09. Sebuah Tiket Kusam

3.7K 841 64
                                    

Oktober, 1977.

Rumah dengan pagar bercat putih dan dua bunga bougenvile menghiasi halaman terasa seperti tempat paling akrab ketiga setelah rumah dan kantor LAPAN bagi Kalandra. Selain dua tempat tersebut, tempat ini lah yang paling sering dia kunjungi, yang dia sering nantikan untuk kunjungi. Mungkin satu hari nanti ─mungkin tidak lama lagi─rumah itu akan menjadi rumah tempat berkumpul ia, keluarganya, keluarga kecilnya di hari-hari besar. Rumah Sofia.

Dan melebihi rumahnya, sosok cantik gadis itu berdiri di teras, mengenakan gaun merah yang memeluk pinggul rampingnya dengan sempurna, jatuh tepat di bawah lutut dengan gelombang indah. Rambutnya yang ikal sepundak tergerai rapi, dengan poni tipis yang mengembang cantik. Melihat kedatangan Kalandra, ia melambai ringan.

Kalandra memarkirkan vespa di halaman, melepas helm, lantas menyugar rambut agar kembali rapi. Sempat ia menunduk, memastikan penampilan. Kemejanya telah disetrika rapi, begitupun celana kainnya yang agak sempit, tetapi dipotong melebar di bagian bawah, ikat pinggang hitam menghiasi.
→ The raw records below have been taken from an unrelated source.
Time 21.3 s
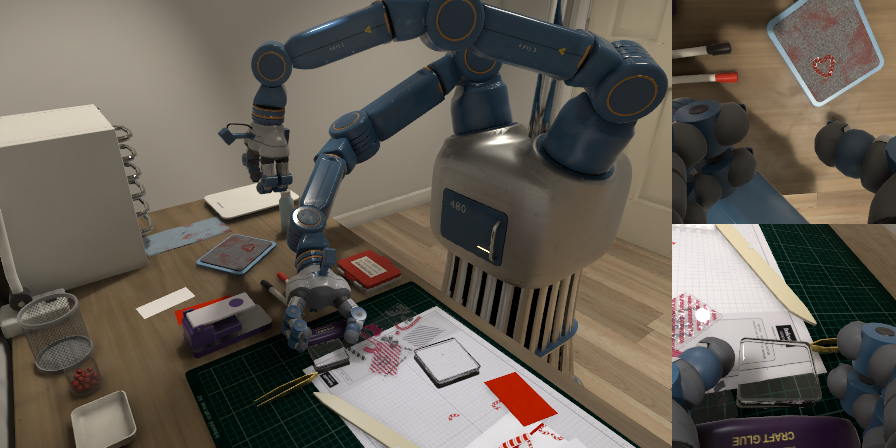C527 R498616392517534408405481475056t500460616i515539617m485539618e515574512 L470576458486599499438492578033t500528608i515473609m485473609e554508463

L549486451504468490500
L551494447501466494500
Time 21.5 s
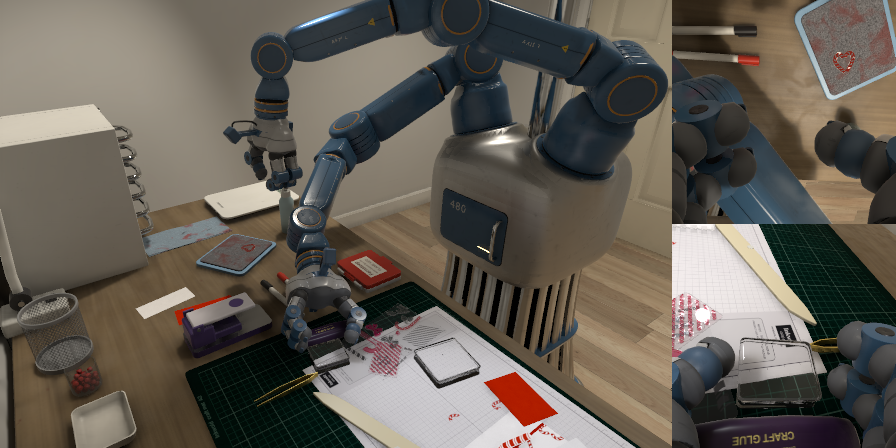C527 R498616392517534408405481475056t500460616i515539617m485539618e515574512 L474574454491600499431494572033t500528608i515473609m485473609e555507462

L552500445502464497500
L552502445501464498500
Senada dengan warna sepatunya, telah disemir hingga mengilat.

Secara keseluruhan, Kalandra percaya diri dia berada dalam penampilan yang prima, meski awalnya sempat terburu-buru, membuat keputusan di detik terakhir.

"Maaf terlambat," katanya sembari menaruh helm di jok motor lantas berjalan menuju teras. Di sana, Sofia tidak sendirian. dia ditemani sang ibunda, wanita berdarah Belanda – Tionghoa namun sangat lembut dan sopan dalam bicara, sesekali memakai bahasa Jawa. Dia seperti biasa, anggun dengan sanggul dan balutan kebaya berwarna hijau.
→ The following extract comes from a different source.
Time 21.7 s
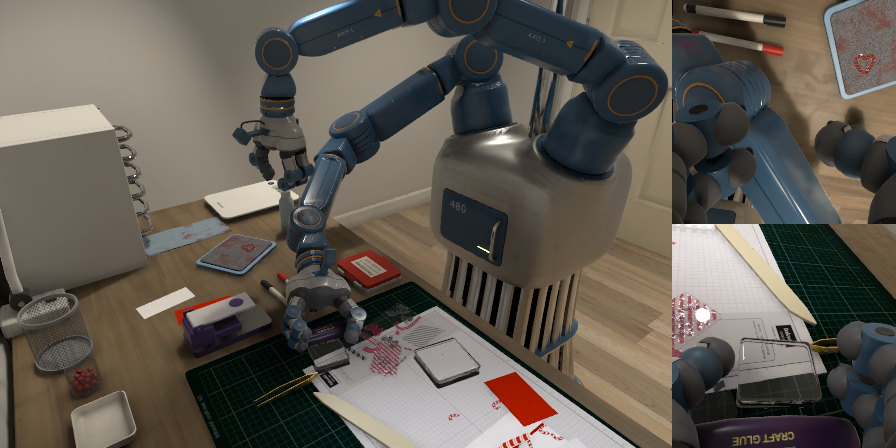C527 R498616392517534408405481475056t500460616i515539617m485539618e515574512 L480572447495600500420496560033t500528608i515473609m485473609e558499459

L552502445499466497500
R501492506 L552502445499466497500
"Tidak apa-apa," kata Sofia di balik polesan merah lipstiknya. "Aku juga baru selesai berdandan."

"Tidak perlu berdandan. Nanti jadi terlalu cantik."

Suzi, perempuan kepala empat itu tersenyum mendengar ucapan Kalandra. Ia menepuk putrinya di pundak, lantas berujar.

"Pandai sekali, lelaki satu ini merayu. Pantas anak saya tergila-gila."

"Ibu bisa saja," balas Kalandra."Yang benar, saya yang tergila-gila dengan putri Ibu."

Mereka berbagi gelak pelan setelahnya. Gelak yang setengah tulus, setengah dipaksakan, hanya agar suasana tidak canggung.

Usai basa-basi yang menghabiskan setidaknya lima menit, Suzi pamit untuk masuk kembali ke rumah, meninggalkan Kalandra serta Sofia, yang membetulkan kerut di pakaiannya, atau meremas kedua tangannya, tampak sedikit gugup dan malu. Selalu begitu, setiap mereka akan pergi berdua.

Kepadanya, Kalandra tersenyum.

"Sofia sudah siap?"

Sembari sekali lagi menyelipkan helai rambut ke belakang telinga, serta mengeratkan tali tas di pundak, gadis itu mengangguk. "Hm."

Ia menunggu hingga Sofia naik ke boncengan Vespa, memeluk pinggangnya, sebelum melajukan kendaraan bermotor itu melewati jalan berkerikil, hingga ke jalan besar yang beraspal. Kendaraan roda dua itu meluncur pelan, dengan wangi minyak harum yang gadis itu sematkan di pakaiannya menguar di udara. Juga hangat darinya yang memeluk Kalandra.

Kelak di masa depan, hubungan ini akan terus berlanjut. Mereka akan sering pergi jalan-jalan berdua. Mungkin di tahun-tahun berikutnya, dengan satu atau dua anak di antara mereka. Dan masa depan seperti itu ... adalah seperti rencana yang aman, yang Kalandra dan keluarganya inginkan. Masa depan seperti itu ... telah ada di depan matanya sekarang.

Tinggal sedikit lagi, dan semuanya akan terwujud.

Kalandra hanya perlu melakukan satu hal; berpegang teguh pada rencana itu.

"Tunggu di sini. Aku akan mengantre karcis," pesan Kalandra begitu mereka melewati pintu masuk, berjalan menuju bangku-bangku panjang yang berjejer di dekat pintu.